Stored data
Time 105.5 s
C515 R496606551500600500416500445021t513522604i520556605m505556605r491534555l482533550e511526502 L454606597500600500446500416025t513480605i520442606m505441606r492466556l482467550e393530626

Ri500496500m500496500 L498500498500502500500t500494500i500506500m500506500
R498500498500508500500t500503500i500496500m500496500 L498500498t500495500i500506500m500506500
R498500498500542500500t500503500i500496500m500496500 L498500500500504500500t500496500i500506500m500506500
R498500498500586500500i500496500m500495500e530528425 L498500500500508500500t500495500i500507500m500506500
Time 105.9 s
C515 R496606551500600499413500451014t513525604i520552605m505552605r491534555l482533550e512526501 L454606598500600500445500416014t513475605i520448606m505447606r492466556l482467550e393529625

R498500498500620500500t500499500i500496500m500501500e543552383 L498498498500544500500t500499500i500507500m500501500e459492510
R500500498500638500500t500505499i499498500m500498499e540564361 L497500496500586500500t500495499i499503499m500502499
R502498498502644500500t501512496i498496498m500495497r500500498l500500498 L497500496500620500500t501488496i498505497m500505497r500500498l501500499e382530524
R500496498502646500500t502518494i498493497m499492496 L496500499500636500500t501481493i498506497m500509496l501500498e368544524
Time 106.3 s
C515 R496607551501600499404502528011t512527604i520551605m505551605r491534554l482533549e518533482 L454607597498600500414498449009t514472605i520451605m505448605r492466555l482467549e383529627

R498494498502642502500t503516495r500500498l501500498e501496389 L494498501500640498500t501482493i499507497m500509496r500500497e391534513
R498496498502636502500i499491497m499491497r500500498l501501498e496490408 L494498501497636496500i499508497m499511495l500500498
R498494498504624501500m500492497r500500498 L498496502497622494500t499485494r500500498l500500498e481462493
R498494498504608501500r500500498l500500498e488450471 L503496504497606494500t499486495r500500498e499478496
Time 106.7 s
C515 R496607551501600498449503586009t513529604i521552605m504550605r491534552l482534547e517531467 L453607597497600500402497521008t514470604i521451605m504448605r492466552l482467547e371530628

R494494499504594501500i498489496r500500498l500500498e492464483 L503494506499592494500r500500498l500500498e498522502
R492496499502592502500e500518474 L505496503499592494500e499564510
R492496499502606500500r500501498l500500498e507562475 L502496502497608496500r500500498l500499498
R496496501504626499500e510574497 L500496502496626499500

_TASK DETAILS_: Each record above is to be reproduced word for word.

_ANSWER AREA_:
Time 105.5 s
C515 R496606551500600500416500445021t513522604i520556605m505556605r491534555l482533550e511526502 L454606597500600500446500416025t513480605i520442606m505441606r492466556l482467550e393530626

Ri500496500m500496500 L498500498500502500500t500494500i500506500m500506500
R498500498500508500500t500503500i500496500m500496500 L498500498t500495500i500506500m500506500
R498500498500542500500t500503500i500496500m500496500 L498500500500504500500t500496500i500506500m500506500
R498500498500586500500i500496500m500495500e530528425 L498500500500508500500t500495500i500507500m500506500
Time 105.9 s
C515 R496606551500600499413500451014t513525604i520552605m505552605r491534555l482533550e512526501 L454606598500600500445500416014t513475605i520448606m505447606r492466556l482467550e393529625

R498500498500620500500t500499500i500496500m500501500e543552383 L498498498500544500500t500499500i500507500m500501500e459492510
R500500498500638500500t500505499i499498500m500498499e540564361 L497500496500586500500t500495499i499503499m500502499
R502498498502644500500t501512496i498496498m500495497r500500498l500500498 L497500496500620500500t501488496i498505497m500505497r500500498l501500499e382530524
R500496498502646500500t502518494i498493497m499492496 L496500499500636500500t501481493i498506497m500509496l501500498e368544524
Time 106.3 s
C515 R496607551501600499404502528011t512527604i520551605m505551605r491534554l482533549e518533482 L454607597498600500414498449009t514472605i520451605m505448605r492466555l482467549e383529627

R498494498502642502500t503516495r500500498l501500498e501496389 L494498501500640498500t501482493i499507497m500509496r500500497e391534513
R498496498502636502500i499491497m499491497r500500498l501501498e496490408 L494498501497636496500i499508497m499511495l500500498
R498494498504624501500m500492497r500500498 L498496502497622494500t499485494r500500498l500500498e481462493
R498494498504608501500r500500498l500500498e488450471 L503496504497606494500t499486495r500500498e499478496
Time 106.7 s
C515 R496607551501600498449503586009t513529604i521552605m504550605r491534552l482534547e517531467 L453607597497600500402497521008t514470604i521451605m504448605r492466552l482467547e371530628

R494494499504594501500i498489496r500500498l500500498e492464483 L503494506499592494500r500500498l500500498e498522502
R492496499502592502500e500518474 L505496503499592494500e499564510
R492496499502606500500r500501498l500500498e507562475 L502496502497608496500r500500498l500499498
R496496501504626499500e510574497 L500496502496626499500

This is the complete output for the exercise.